Nach kurzer Schleusung seitens des Tourmanagements (Danke!) sind wir jedoch pünktlich zu DEATH BY STEREO vor der Bühne. Wie schon auf dem Groezrock ein paar Tage zuvor eröffnet „No Shirt, No Shoes, No Salvation“ den metallischen Schlagabtausch a la DEATH BY STEREO. Ein wenig scheint das Publikum auf so was wie ein Startzeichen gewartet zu haben, denn es gleicht überraschter Verwirrung wie sie da stehen, die Menschen. Doch nach kurzer Orientierungsphase zünden die Kerzen, und ein kontinuierliches, angenehm kickbox- freies Moshen beginnt. Doch Sänger Efrem Schulz ist das nicht genug.
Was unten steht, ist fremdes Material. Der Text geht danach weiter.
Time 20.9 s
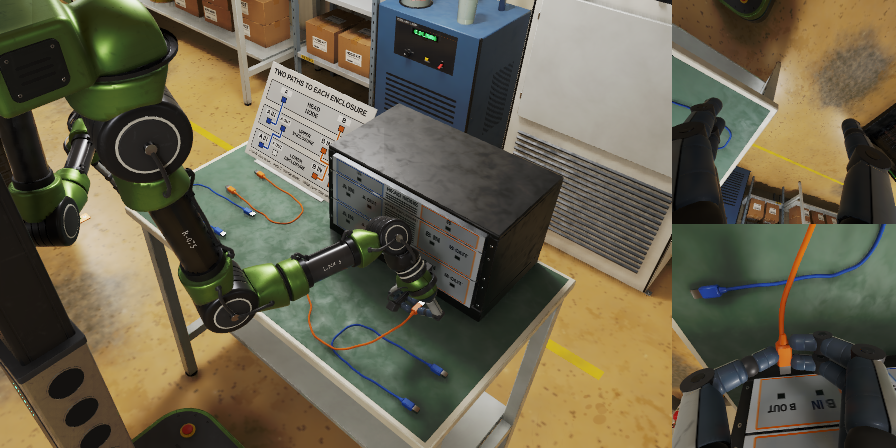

Er ist gut drauf heute Abend. Zu Song zwei sieht es sich genötigt der bequem am Rand auf leicht erhöhter Position platzierten Damenschaft ein wenig ins Gesicht zu schreien. Großartig mit welchen Grimassen danach direkt auf der Tanzfläche neu Position bezogen wird. Und so geht es weiter, von links nach rechts einmal quer durch die temporäre Behausung und schon ist das Eis gebrochen. Ab hier wird abwechselnd gemosht, mit dem Zeigefinger die Luft durchlöchert und mit geschrieen was die Biologie hergibt. „Let Down And Alone“ , „I Wouldn `t Piss In Your Ear If Your Brain Was On Fire“ sind wie eh und je wahre Brecher vor dem Herrn, während die Song aus der „If Looks Could Kill, I `d Watch You Die“ mit thrashigem Hardcore- Charme bestechen. „Wasted Words“ markiert den unumstößlichen Schlusspunkt des Quintetts, und glücklich werden sich im Pit dank überzeugender Leistung von Publikum und Band die Hände geschüttelt.

Nach einer kurzen Umbaupause geht’s mit den Headlinern des Abends weiter. Zoli Teglas und Band beginnen Stilecht und unter großem Jubel in den mittlerweile arg gequetschten Menge mit „Bleeding“ für Action zu sorgen. Doch leider macht sich schon zu Beginn des Sets bemerkbar, dass Zoli nicht voll bei Stimme ist. Zwar trifft er jeden Ton ohne Probleme, lässt jedoch längere Passagen als sonst vom Publikum übernehmen. Trotzdem ist die band gut drauf, zeigt feine Bühnenpräsenz und angenehme Ansagen, die schon fast als Reden zu bezeichnen sind, runden das positive Gesamtbild ab. Spätestens als Zoli den Sänger der ersten Combo dieses Abends für einen gut gefeierten Song auf die Bühne bittet wird klar: Gesund und munter ist etwas anderes. Zwar kommen „Embrace“, „Run, Run, Run“ und „Veteran“ sowie „Sunday, Bloody Sunday” gewohnt hochkarätig in den Gehörgang, doch Zoli mit teilweise schmerzverzerrtem Gesicht beim Singen zuzusehen ist tut fast schon selber weh. Trotzdem gibt es sogar eine Zugabe, und Zoli verspricht, nach einer Speiseröhren- Op oder Ähnlichem, zwei Stunden für das Kölner Publikum zu singen. Verdient hätte es das, so textsicher wie die Anwesenden mitgegangen und in brütender Hitze und Enge ausgeharrt haben. Im nächsten Jahr auf jeden Fall gerne wieder. Wie bei diesem Line- Up eigentlich nicht anders zu erwarten eine klasse Show.